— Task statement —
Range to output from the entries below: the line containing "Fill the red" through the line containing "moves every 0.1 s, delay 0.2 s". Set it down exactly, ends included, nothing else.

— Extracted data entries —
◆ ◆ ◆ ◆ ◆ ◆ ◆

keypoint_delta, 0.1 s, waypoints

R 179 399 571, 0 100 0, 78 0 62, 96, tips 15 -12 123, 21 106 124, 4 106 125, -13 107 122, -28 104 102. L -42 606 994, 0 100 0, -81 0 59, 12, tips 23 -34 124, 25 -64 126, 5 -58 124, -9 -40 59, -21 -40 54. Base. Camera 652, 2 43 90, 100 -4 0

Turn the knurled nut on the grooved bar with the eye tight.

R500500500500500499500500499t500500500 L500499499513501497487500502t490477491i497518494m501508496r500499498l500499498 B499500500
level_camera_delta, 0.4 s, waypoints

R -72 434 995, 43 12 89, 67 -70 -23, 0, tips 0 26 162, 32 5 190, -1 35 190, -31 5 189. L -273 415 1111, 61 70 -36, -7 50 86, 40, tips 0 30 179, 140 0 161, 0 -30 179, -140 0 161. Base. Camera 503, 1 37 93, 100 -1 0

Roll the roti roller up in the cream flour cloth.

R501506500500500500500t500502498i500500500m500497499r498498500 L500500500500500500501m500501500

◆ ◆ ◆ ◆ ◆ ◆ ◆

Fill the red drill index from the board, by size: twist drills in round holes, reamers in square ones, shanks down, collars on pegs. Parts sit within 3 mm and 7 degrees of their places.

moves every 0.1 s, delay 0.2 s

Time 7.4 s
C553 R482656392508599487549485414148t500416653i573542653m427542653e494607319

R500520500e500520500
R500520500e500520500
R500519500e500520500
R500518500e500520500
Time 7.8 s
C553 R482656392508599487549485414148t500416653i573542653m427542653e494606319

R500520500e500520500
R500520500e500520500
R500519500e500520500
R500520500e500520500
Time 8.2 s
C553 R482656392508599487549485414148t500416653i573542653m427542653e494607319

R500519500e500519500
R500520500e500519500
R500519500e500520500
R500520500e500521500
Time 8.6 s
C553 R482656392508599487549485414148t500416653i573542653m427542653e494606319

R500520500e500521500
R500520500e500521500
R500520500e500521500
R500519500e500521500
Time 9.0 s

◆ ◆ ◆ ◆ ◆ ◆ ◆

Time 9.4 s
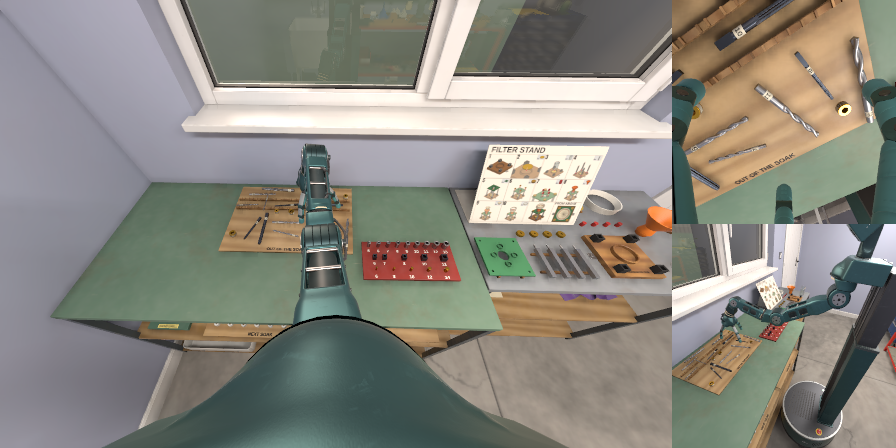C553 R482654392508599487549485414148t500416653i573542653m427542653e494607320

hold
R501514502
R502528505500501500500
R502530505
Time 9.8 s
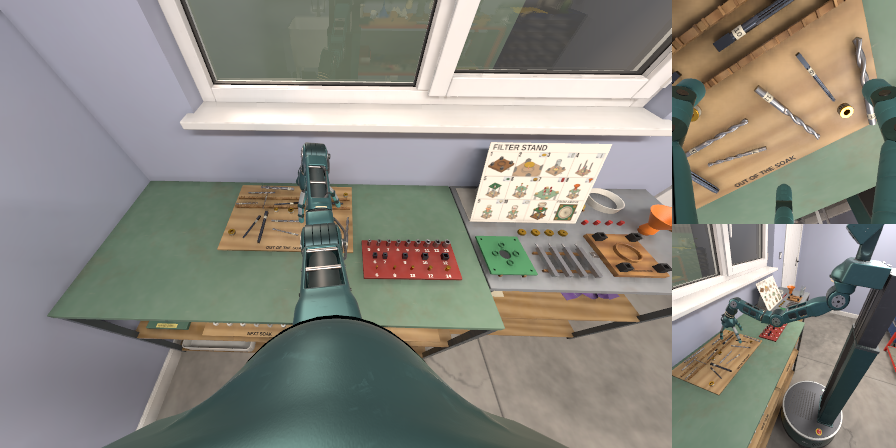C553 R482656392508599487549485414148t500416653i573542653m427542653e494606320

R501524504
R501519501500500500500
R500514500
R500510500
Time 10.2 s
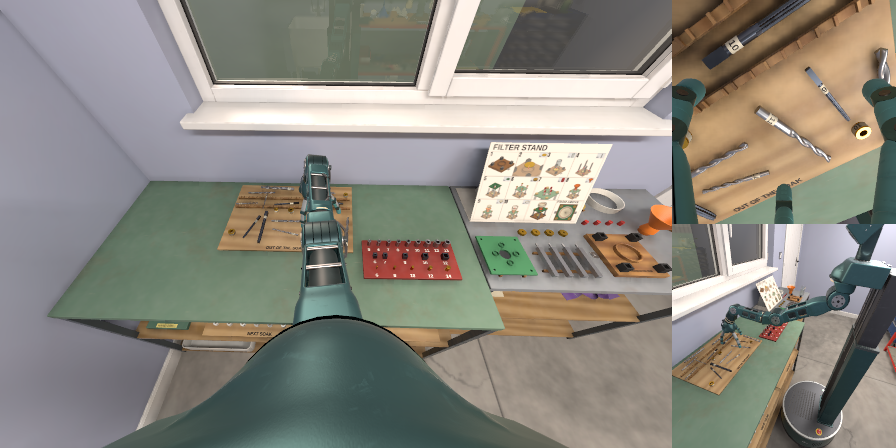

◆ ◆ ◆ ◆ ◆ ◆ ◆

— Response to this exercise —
Fill the red drill index from the board, by size: twist drills in round holes, reamers in square ones, shanks down, collars on pegs. Parts sit within 3 mm and 7 degrees of their places.

moves every 0.1 s, delay 0.2 s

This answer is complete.